The causative genes for autosomal dominantly inherited familial adenomatous polyposis (FAP) and hereditary nonpolyposis colorectal cancer have been well characterized. There is, however, another 10% to 15% of early onset colorectal cancers (CRC) in which the genetic components are unclear. In this study, we used microarray technology to systematically search for differentially expressed genes in early onset CRC.

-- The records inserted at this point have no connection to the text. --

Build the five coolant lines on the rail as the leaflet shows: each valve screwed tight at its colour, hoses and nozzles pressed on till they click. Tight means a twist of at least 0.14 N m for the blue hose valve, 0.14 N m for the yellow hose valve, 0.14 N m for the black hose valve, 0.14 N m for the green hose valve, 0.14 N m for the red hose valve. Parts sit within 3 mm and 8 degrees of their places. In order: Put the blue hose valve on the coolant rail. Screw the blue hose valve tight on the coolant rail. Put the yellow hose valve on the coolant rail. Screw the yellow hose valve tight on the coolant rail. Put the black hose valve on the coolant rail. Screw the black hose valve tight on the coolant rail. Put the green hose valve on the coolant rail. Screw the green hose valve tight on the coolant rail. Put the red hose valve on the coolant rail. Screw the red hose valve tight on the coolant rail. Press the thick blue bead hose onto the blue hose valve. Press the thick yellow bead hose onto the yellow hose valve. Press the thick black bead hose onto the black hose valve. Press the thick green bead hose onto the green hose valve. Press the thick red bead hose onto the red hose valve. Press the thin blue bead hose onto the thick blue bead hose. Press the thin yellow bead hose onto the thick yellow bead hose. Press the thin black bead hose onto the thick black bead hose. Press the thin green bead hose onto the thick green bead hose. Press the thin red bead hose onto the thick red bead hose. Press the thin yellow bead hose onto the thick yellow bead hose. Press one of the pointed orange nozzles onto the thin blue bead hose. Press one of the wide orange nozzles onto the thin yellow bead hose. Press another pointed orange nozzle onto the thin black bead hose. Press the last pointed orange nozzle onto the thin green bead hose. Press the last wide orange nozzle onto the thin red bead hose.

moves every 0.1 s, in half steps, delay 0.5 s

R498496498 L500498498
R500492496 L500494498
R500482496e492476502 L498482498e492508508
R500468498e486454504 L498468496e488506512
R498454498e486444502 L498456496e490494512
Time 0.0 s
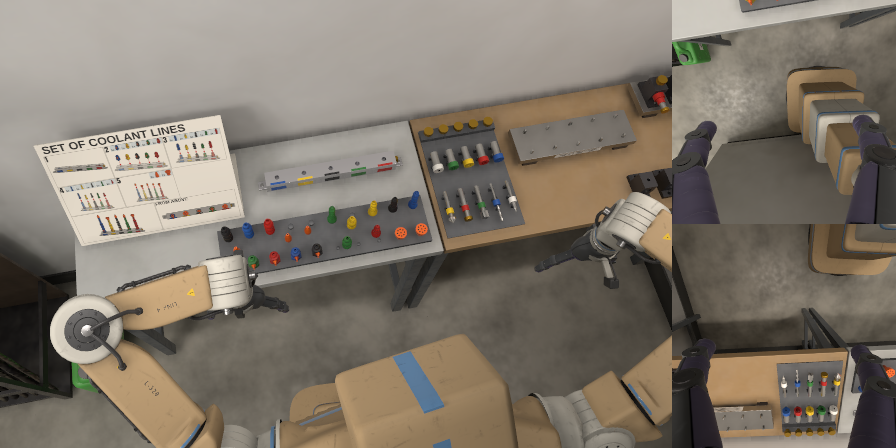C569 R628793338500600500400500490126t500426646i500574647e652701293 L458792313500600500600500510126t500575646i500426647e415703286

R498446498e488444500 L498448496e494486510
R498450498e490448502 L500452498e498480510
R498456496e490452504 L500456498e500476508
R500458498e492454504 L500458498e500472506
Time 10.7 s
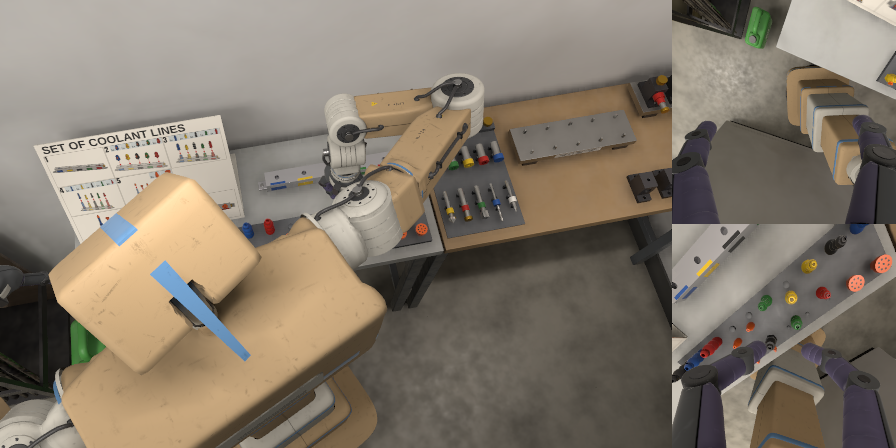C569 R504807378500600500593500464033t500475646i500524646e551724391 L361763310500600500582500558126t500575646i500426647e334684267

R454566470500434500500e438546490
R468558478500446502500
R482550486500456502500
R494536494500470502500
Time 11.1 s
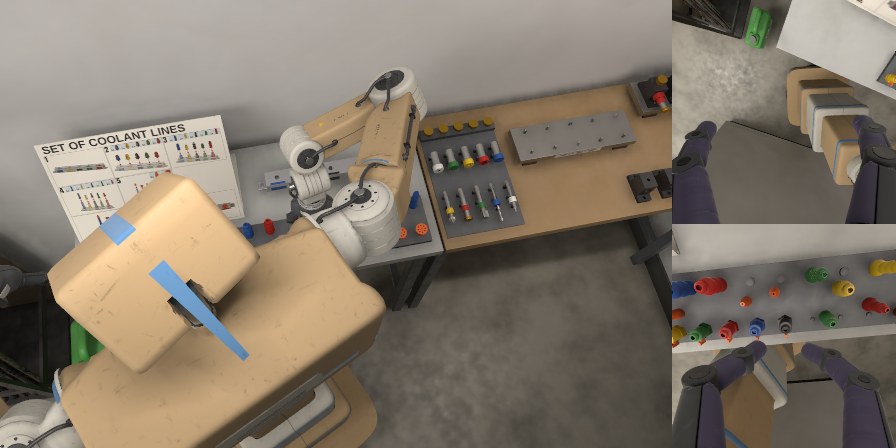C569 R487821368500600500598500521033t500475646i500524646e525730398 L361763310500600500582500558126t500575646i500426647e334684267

Young patients with non-FAP or non-hereditary nonpolyposis colorectal cancer, and healthy controls were age- (<or=50 years old), ethnicity- (Chinese), and tissue-matched. RNAs extracted from colonic mucosa specimens were analyzed using GeneChip U133-Plus 2.0 Array.


Seven genes, CYR61, UCHL1, FOS, FOS B, EGR1, VIP, and KRT24, were consistently up-regulated in the mucosa of all six patients compared with the mucosa from four healthy controls. The overexpression of these genes was independently validated with a testing set of six patients and six healthy controls. Principal component analysis clustered the healthy control specimens separately from the patient specimens. Real-time PCR quantification with SYBR-Green on nine other patient specimens not previously used in microarray assays confirmed the up-regulation of these seven genes. These genes function in a multitude of biological processes ranging from transcription, angiogenesis, adhesion, and inflammatory regulation to protein catabolism in various cellular compartments, from extracellular to the nucleus. They integrate known tumorigenesis (Wnt, PI3K, MAP kinase, hypoxia, G protein-coupled receptor), neurologic, insulin-signaling, and NFAT-immune pathways into an intricate biological network.


The data suggest that the patient's mucosa is primed for tumorigenesis when cellular homeostasis is disrupted, and that the seven overexpressed genes could potentially predict early onset CRC.